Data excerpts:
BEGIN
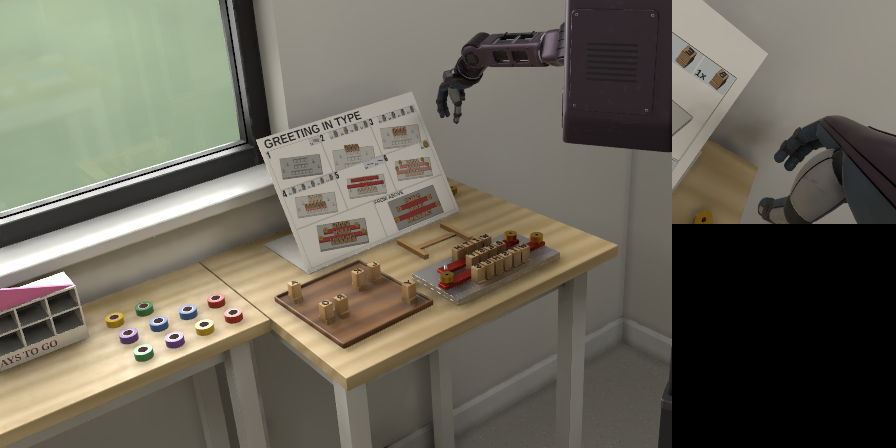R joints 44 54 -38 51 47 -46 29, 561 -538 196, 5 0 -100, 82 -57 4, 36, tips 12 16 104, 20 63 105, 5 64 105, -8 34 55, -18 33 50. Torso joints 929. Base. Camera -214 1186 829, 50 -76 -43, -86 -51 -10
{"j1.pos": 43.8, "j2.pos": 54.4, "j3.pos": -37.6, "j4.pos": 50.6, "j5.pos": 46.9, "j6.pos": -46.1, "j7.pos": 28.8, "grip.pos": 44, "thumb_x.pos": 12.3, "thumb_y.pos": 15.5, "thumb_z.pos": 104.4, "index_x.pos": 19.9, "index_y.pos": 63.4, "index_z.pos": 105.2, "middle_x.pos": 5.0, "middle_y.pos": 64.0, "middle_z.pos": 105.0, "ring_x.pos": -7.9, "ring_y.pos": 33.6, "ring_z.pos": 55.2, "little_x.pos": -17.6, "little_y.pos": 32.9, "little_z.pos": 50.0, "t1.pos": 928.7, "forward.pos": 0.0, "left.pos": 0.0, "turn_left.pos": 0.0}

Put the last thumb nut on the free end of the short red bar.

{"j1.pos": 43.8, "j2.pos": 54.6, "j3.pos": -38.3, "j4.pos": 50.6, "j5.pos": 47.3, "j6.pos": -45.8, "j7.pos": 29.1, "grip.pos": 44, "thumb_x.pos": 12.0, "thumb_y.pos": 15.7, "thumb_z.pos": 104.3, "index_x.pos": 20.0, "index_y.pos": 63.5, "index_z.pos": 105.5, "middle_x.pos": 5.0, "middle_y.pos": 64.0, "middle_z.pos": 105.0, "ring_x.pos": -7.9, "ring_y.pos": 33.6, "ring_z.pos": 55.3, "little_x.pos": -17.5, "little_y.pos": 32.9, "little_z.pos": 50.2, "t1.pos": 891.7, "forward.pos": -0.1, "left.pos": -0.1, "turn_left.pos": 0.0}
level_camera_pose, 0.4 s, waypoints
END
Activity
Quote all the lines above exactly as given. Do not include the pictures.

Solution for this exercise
R joints 44 54 -38 51 47 -46 29, 561 -538 196, 5 0 -100, 82 -57 4, 36, tips 12 16 104, 20 63 105, 5 64 105, -8 34 55, -18 33 50. Torso joints 929. Base. Camera -214 1186 829, 50 -76 -43, -86 -51 -10
{"j1.pos": 43.8, "j2.pos": 54.4, "j3.pos": -37.6, "j4.pos": 50.6, "j5.pos": 46.9, "j6.pos": -46.1, "j7.pos": 28.8, "grip.pos": 44, "thumb_x.pos": 12.3, "thumb_y.pos": 15.5, "thumb_z.pos": 104.4, "index_x.pos": 19.9, "index_y.pos": 63.4, "index_z.pos": 105.2, "middle_x.pos": 5.0, "middle_y.pos": 64.0, "middle_z.pos": 105.0, "ring_x.pos": -7.9, "ring_y.pos": 33.6, "ring_z.pos": 55.2, "little_x.pos": -17.6, "little_y.pos": 32.9, "little_z.pos": 50.0, "t1.pos": 928.7, "forward.pos": 0.0, "left.pos": 0.0, "turn_left.pos": 0.0}

Put the last thumb nut on the free end of the short red bar.

{"j1.pos": 43.8, "j2.pos": 54.6, "j3.pos": -38.3, "j4.pos": 50.6, "j5.pos": 47.3, "j6.pos": -45.8, "j7.pos": 29.1, "grip.pos": 44, "thumb_x.pos": 12.0, "thumb_y.pos": 15.7, "thumb_z.pos": 104.3, "index_x.pos": 20.0, "index_y.pos": 63.5, "index_z.pos": 105.5, "middle_x.pos": 5.0, "middle_y.pos": 64.0, "middle_z.pos": 105.0, "ring_x.pos": -7.9, "ring_y.pos": 33.6, "ring_z.pos": 55.3, "little_x.pos": -17.5, "little_y.pos": 32.9, "little_z.pos": 50.2, "t1.pos": 891.7, "forward.pos": -0.1, "left.pos": -0.1, "turn_left.pos": 0.0}
level_camera_pose, 0.4 s, waypoints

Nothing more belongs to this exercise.